Dr. Blake, with baby-face features, in conjunction with his enthusiasm and youthful, short-spiked hairstyle, seems far too young to be a veterinarian leading his own practice. He directs Pari and Abby to a small examination room and gestures for Pari to hand him the tabby above the steel table layered with a clean linen towel. “So, who do you have here?”
––––––––
“RAPHAEL,” THE TABBY, had a name and a safe plan by the time Abby and Pari leave Dr. Blake’s modest veterinary clinic in The North Shore’s Hale’iwa community. The veterinarian told them Raphael is nine years of age, in only fair health ("likely from years of neglect"), intact, and limping from an old hind leg injury. When asked whether she wanted to notify or surrender him to government authority, Abby refused. "No microchip, no ID tag or pet license, poor condition, found in danger, and not even neutered. Please,” she added, to emphasize how futile his inquiry was, “you know I am going to find him a responsible, loving, forever home.”

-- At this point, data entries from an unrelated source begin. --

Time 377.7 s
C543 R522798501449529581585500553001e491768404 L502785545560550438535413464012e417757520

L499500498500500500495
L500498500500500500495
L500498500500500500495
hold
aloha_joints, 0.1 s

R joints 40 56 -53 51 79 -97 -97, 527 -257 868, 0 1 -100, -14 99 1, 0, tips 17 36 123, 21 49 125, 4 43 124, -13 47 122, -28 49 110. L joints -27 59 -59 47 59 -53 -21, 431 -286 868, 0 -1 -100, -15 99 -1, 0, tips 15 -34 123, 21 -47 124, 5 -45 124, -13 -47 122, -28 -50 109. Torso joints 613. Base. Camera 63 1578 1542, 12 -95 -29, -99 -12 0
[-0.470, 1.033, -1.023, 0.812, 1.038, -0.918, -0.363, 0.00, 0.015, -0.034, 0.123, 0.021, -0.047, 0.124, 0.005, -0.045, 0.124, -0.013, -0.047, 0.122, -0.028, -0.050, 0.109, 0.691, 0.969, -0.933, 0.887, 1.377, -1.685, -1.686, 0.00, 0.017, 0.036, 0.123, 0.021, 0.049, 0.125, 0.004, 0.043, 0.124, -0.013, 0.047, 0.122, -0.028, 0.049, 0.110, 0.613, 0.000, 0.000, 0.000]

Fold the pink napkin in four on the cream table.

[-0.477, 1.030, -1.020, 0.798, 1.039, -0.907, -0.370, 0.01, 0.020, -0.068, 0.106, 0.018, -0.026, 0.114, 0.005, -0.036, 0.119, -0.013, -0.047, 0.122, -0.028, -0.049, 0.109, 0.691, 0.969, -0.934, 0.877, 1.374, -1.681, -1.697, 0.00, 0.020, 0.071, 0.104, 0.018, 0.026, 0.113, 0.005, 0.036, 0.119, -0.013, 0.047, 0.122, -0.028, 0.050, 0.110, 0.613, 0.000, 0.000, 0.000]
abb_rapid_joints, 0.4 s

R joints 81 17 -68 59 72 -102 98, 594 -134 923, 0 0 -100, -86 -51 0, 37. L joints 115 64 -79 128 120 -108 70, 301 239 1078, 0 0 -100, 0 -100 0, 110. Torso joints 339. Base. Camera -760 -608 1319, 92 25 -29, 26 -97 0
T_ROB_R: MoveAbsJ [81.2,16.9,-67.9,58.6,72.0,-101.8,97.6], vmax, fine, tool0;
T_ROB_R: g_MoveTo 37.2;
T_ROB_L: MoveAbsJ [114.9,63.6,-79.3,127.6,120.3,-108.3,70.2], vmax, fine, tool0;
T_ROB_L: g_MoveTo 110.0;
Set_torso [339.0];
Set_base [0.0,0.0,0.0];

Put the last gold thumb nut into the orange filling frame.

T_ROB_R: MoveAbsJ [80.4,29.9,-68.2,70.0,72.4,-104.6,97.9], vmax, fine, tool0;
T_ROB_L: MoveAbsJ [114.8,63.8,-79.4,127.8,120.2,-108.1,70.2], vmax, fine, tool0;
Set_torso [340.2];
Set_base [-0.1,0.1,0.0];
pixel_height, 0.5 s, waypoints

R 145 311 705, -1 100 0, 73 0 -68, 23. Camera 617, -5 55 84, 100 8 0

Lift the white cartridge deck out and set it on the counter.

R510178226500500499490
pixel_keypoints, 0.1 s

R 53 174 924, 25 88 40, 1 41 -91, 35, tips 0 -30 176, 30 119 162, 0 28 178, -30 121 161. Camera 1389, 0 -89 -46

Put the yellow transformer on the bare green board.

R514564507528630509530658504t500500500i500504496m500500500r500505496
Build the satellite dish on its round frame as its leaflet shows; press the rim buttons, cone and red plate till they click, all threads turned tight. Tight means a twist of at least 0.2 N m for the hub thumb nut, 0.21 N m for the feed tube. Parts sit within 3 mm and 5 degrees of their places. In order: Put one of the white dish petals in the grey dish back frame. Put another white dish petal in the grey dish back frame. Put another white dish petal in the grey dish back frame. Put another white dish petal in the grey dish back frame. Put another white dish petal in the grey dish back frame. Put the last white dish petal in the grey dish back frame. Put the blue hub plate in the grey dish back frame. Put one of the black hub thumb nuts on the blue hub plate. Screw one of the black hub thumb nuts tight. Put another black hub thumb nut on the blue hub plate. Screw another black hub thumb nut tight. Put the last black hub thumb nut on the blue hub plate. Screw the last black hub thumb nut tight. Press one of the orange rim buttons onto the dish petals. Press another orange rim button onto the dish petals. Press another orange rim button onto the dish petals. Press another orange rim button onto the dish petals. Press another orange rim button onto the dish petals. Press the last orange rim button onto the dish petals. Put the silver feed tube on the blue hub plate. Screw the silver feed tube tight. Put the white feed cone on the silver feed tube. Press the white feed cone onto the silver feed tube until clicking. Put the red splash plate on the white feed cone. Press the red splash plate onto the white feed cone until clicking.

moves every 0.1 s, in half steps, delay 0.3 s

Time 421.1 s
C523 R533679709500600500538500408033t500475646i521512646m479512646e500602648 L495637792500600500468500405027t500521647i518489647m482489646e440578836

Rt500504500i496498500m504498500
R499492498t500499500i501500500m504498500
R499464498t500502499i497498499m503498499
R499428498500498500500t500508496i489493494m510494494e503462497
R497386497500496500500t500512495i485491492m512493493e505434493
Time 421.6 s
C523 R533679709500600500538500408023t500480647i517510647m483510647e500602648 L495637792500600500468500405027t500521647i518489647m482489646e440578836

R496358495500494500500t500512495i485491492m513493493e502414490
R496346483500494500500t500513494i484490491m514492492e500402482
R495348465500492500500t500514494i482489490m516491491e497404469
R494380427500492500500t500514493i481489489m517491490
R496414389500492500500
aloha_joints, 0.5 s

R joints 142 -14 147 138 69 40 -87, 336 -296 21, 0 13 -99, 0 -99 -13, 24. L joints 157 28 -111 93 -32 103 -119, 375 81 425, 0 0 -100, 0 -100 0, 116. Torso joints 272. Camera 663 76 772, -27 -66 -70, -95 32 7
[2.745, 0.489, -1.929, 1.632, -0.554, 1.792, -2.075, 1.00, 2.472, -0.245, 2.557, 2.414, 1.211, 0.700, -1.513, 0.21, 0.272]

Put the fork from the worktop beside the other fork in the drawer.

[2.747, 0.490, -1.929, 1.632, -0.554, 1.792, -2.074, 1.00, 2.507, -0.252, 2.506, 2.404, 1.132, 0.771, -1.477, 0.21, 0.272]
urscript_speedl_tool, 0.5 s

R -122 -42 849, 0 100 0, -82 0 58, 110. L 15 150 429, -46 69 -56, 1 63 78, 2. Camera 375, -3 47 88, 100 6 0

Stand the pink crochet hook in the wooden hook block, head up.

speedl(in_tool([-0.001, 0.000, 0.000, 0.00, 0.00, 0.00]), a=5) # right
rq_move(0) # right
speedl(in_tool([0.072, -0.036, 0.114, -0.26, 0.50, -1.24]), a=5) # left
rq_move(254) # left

Dr. Blake was also perplexed about Raphael being on a highway median in busy traffic. He noted the traffic is always dense and it is unthinkable Raphael dodged cars in a sporty dash across the lanes. Instead, his most probable conclusion was that Raphael was thrown from, or fell from, a moving vehicle. Ultimately, that seemed impossible to him too. Dr. Blake agreed to Abby’s request to board Raphael at his clinic, monitoring his eating and health, testing him for diseases, and then microchipping him and neutering him, assuming his previous owner would not be found within 72 hours. Abby pays him a retainer to cover the range of services and asks the doctor to let Raphael temporarily live and heal in one of the clinic’s two comfortably decorated, glass-walled feature rooms near the lobby so that Raphael can watch visitors and not feel like he is in a caged setting.
Earlier, the afternoon drive across the center of the island looked familiar to Pari with rolling hills and wavy, open crop fields and old structures. She had not expected Oahu to resemble the midwest American states in any way. She was enthralled though when they reached The North Shore, the north coast of Oahu, with its stunning beaches, small neighborhoods, and quaint restaurants and shops.
After finishing a casual and relaxing supper near the beach during sunset, Abby and Pari wind along the coastal Kamehameha Highway. They make a sharp righthand turn on an unmarked lane, and pass an old, large sign reading, "Apapane Lane, Private Property, No Trespassing". The lane arcs to a small, oval park, surrounded by cobblestone streets and snug, one-story cottages and skinny street lamps. Pari remarks that the lamps look old-fashioned, like gas lamps, something she would expect in 1800s London. “Very close,” Abby says. “The inspiration was most likely Prague, believe it or not.”
Driving counter-clockwise around the circle, they park in front of the first cottage on the right. "Welcome to The Ring, my home sweet home," Abby says with pride. "Apapane Lane is really an Apapane Ring—a tiny hamlet or estate — whatever you would like to call it — a circle around a neighborhood park. All of us here just simply call it 'The Ring'. All of this—my home, The Ring—was created by Irene Lazar, the Irene Lazar, the movie star. Campbell—he lives next door—knows the particulars better than anyone. I hope you can meet him tomorrow."
As they step on the spacious front porch, Pari hears a dog crying with anticipation. Abby opens her front door and a large Malamute mix hops out, nestles against Abby’s legs, and vocalizes his joy with grunts and groans. "Halo is blind, but he gets around so perfectly you will usually forget he has any disability,” Abby says. Halo sniffs Pari without tension and smiles as he follows her into his home.